To conclude, our data reveal representational biases across the ventral visual stream that follow a change from chromatic signals that closely match the retinal input to those representing an object's surface color. Our finding that activity in V2 signals both chromatic information with respect to the retina and chromatic information with respect to the object supports suggestions that area V2 assists in figure-ground segmentation and the binding of color to object surfaces (Grossberg and Mingolla 1985; Nakayama and Shimojo 1992; Humphreys et al. 2000; Von der Heydt and Pierson 2006; Hung et al. 2007; Bartels 2009).
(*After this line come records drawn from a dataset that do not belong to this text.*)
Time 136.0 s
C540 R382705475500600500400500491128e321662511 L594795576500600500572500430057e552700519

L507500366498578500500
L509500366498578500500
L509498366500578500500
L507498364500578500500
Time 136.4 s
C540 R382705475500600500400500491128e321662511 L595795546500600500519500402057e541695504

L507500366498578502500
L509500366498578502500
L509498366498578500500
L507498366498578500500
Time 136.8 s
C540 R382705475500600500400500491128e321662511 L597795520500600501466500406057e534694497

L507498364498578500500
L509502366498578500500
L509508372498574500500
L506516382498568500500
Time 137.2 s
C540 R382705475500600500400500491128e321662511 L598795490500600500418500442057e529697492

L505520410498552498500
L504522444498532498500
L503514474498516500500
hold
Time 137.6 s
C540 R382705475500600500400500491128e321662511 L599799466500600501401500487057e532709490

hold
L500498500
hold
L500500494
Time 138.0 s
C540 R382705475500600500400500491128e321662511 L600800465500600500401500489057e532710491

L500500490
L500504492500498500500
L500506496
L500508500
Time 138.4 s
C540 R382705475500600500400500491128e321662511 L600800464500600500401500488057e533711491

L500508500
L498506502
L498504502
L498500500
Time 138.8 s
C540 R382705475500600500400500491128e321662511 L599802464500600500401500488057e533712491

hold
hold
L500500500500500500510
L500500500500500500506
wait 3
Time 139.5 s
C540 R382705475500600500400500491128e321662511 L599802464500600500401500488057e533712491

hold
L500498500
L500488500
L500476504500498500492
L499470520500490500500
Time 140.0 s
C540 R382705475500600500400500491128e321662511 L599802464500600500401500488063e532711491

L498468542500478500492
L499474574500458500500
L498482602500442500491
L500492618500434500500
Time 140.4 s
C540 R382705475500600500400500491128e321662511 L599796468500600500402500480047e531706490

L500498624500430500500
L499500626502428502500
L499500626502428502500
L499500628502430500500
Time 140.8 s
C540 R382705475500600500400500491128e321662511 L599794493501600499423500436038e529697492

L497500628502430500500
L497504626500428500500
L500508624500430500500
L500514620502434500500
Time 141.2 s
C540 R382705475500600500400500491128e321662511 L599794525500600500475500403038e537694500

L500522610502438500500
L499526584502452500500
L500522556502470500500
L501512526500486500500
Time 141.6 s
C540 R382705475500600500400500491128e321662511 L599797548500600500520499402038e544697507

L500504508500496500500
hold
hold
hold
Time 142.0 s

We did not see surface color representations in V1 (Komatsu et al. 2000; Sasaki and Watanabe 2004; Meng et al. 2005), but our findings are consistent with the emerging view that early levels of visual processing not only signal changes in wavelength at the retina but play an important role in transforming these signals to represent color as a surface property of an object (Zhou et al. 2000; Shapley and Hawken 2002; Wachtler et al. 2003; Hurlbert and Wolf 2004; Roe et al. 2005; Hung et al. 2007).
This work was supported by an Australian Research Council (ARC) Discovery Project grant awarded to A.N.R. (DP0984494) and an ARC Fellowship awarded to M.A.W. (DP0984919).
We thank Erin Goddard, Johannes Stelzer, and Ciaran Baranasooriya for their helpful comments on this manuscript. Conflict of Interest: None declared.